Yes, it is safe to assume errors from strconv.ParseXXX functions are due to bad input data.

From the documentation page you mentioned:

The errors that ParseInt returns have concrete type *NumError and include err.Num = s. If s is empty or contains invalid digits, err.Err = ErrSyntax and the returned value is 0; if the value corresponding to s cannot be represented by a signed integer of the given size, err.Err = ErrRange and the returned value is the maximum magnitude integer of the appropriate bitSize and sign.

The way I read this is "any error from strconv.ParseXXX is a NumError and it will be either due to invalid digits or a bitsize range error". My understanding is also that godocs attempt to be as complete as possible in outlining the range of expectations for function calls.

Therefore, I think it is safe to assume that these are the only errors that you might see come back from strconv.ParseXXX functions. If something else came back, I would consider it a documentation bug.

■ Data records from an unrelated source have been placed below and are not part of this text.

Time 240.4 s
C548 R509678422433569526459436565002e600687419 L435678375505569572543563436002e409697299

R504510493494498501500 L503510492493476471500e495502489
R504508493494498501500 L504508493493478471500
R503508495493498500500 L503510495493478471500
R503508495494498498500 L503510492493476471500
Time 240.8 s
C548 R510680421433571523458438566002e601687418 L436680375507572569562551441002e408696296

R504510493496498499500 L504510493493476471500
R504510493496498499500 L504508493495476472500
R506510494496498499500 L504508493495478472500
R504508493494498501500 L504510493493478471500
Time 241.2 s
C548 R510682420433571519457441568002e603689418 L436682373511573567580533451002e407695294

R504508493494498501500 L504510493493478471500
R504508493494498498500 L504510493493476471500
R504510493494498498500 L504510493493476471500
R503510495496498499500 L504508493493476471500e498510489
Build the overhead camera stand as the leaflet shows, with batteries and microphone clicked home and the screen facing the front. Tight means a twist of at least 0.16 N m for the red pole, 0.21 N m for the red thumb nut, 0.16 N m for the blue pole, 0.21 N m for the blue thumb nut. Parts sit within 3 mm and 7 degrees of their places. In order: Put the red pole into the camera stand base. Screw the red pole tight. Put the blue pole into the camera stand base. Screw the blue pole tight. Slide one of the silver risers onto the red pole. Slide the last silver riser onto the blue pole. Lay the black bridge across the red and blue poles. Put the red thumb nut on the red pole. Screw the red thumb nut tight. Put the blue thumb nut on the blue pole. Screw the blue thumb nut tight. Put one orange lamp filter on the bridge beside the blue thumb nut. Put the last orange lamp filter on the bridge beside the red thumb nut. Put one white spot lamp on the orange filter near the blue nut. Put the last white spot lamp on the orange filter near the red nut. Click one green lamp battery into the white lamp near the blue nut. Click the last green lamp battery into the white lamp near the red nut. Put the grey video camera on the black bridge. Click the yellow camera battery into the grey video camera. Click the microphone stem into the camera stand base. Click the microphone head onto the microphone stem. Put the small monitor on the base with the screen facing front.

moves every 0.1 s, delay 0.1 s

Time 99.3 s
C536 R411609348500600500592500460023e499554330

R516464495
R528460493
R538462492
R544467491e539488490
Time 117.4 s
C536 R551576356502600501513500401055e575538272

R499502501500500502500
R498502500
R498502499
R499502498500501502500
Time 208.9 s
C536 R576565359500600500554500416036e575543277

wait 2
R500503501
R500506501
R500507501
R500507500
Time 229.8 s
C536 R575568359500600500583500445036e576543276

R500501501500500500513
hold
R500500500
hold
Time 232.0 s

To answer your final question: The pattern you've observed in standard library calls to this function is the correct one. Return the error as a whole and let the caller decide what to do with it. The sentinel errors are to help you know what went wrong and represent the full scope of possible errors from these functions.

0
Burak Serdar On

I don't think there is a single correct answer.

For most cases, if ParseUint returns an error, you assume it is a bad input and return that error. You don't even check if it is one of the two concrete error types. There really is no other error ParseUint can logically return. For most self-contained parse/decode/unmarshal functions, all errors are different variations of input errors.

There are cases where you might want to check the exact error type. For example, if ParseUint returns ErrRange you might want to try parsing it as big.Int. Then checking the error type makes sense.

Go's interface implementation might confuse some, especially those who are used to error/exception handling in different languages. Go functions return the interface error type to denote an error, not a concrete error. Returning a concrete type for an error from a function causes nothing but trouble. So even if a function can return a single concrete type of error, it is declared to return error.